Blue Earth City staff came to the table to answer questions from residents and council members at a meeting on Monday, June 6th.
The first request of the evening was made by City Engineer Wes Brown.
Several Main Street business owners have expressed concerns about the lack of parking along the block between Seventh and Eighth Streets.
Michele Hard, owner of Michele’s Quilting and Sewing Center, urged the council to consider adapting parking lots on the west side of the block to accommodate angled parking lots.
“Even if we only skew one side, that would give our customers a little more freedom.” Hard said.
Brown responded that Main Street, which is a county street, must follow state regulations. Currently, restrictions consider the street too narrow to accommodate angled parking.
“At this point, I don’t think it can be done without some sort of variance process by the state, which I don’t think the county would support.” said Brown.
Marie Northwick, owner of Headlines Plus, asked if the city council had other solutions for parking along the popular block.
“We hate scaring customers away and many won’t park because it’s parallel parking.” said Northwick. “It’s just bad and has never been addressed.”
Mayor Rick Scholtes responded that the city will continue to review the issue going forward.
Another request was made by prosecutor David Frundt.
Due to recent confusion regarding the relationship between the library council and the city, Frundt clarified that under the Blue Earth City Charter, the library council is referred to as the statutory director.
If the library council were named as an advisory board, it would give the city more powers than it currently has as a statutory board.
Frundt advised the council on the possibility of changing the status of the library council.
“Staff have had the opportunity to look at other cities that have charted library plaques, Austin in particular.”said Frundt.
He stated that if the council were interested in changing the charter, and thereby the Library Board‘s status as a statutory body, he and City Administrator Mary Kennedy could study Austin’s charter as a basis for preparing a proposal that would be submitted to the charter commission could be submitted by Blue Earth .

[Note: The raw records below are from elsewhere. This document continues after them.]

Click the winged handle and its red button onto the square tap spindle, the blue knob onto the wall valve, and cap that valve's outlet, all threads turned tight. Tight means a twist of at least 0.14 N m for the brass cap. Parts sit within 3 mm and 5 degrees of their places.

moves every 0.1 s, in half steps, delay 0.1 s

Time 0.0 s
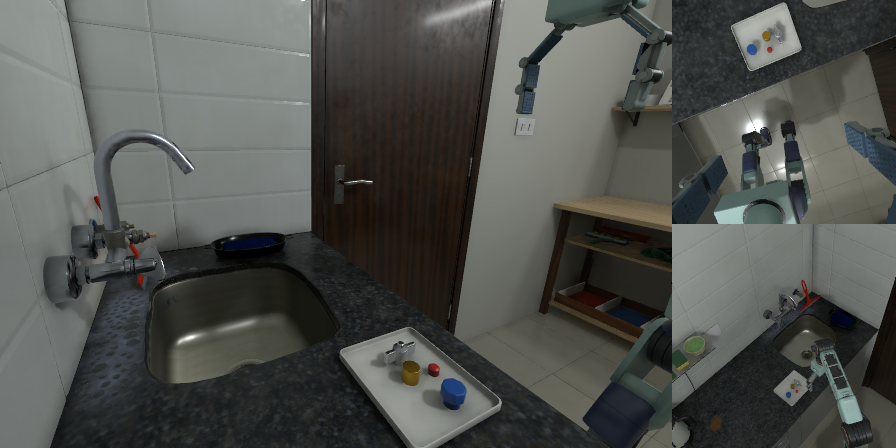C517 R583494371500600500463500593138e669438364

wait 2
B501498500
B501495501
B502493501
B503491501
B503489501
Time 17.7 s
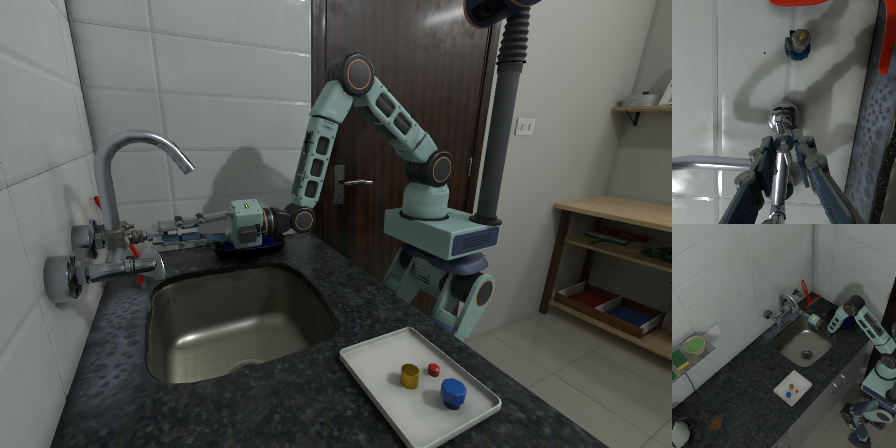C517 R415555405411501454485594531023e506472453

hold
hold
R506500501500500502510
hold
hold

The council did not object to Frundt’s proposal.
“I think it might be worth considering”Scholtes replied.
Then Brown was ready to hit again, this time to brief the council on the structural integrity of the Veterans Baseball Field shelters.
Brown reported that a structural engineer examined the shelters and saw no immediate danger of their collapsing.
“There are cracks in the joints, but the blocks haven’t really shifted,”explained Brown.
He added that aesthetic fixes could be implemented to improve the appearance of the shelters for now.
On other matters, the Blue Earth City Council:
• Conducted a first reading of a regulation amending the City Chicken Regulations.
The proposed change would allow the council to issue a residence permit for poultry if a resident’s neighbors refuse consent.
The Council has scheduled a public hearing on the amended regulation at its next meeting, which will be held on June 21st.
• Approved a proposal for Faribault County Humane Society’s (FCHS) confiscation services, with the proviso that a new agreement be drafted once FCHS has moved into its new building and any changes to its budget and fees are finalized.
• Approval of an agreement between Blue Earth resident Jim Pollard and the City of Blue Earth for the display of fossils and artifacts at the Blue Earth Community Library and Fossil Discovery Center.
• Consulted Dave Olson, manager of Blue Earth Wine & Spirits, about proposed improvements to the store’s tills.
Olson brought two design options to the Council for consideration. One option offers two separate checkout counters, while the other option offers two checkout stations arranged along a continuous counter.
The council asked Olson to put both options up for tender and bring the estimates back for council consideration.
• Adopted resolution to issue and sell $5,015,000 of general obligation bonds to Northland Securities at a rate of 3.13 percent.
Proceeds from the bonds will be used to fund various road improvement projects and utility projects.
• Approved an agreement to pay the Blue Earth Area Baseball Association $1,500 for summer maintenance of baseball fields.
• Heard an update from Kennedy on the Blue Earth Fire Department’s search for a new fire truck.
She shared that the search has been difficult, but the department is interested in a 2023 Pierce Contender Maxi Metal 3,600-gallon MacQueen Emergency tanker.
The department is waiting for a more accurate price estimate, but the current estimate is $425,000.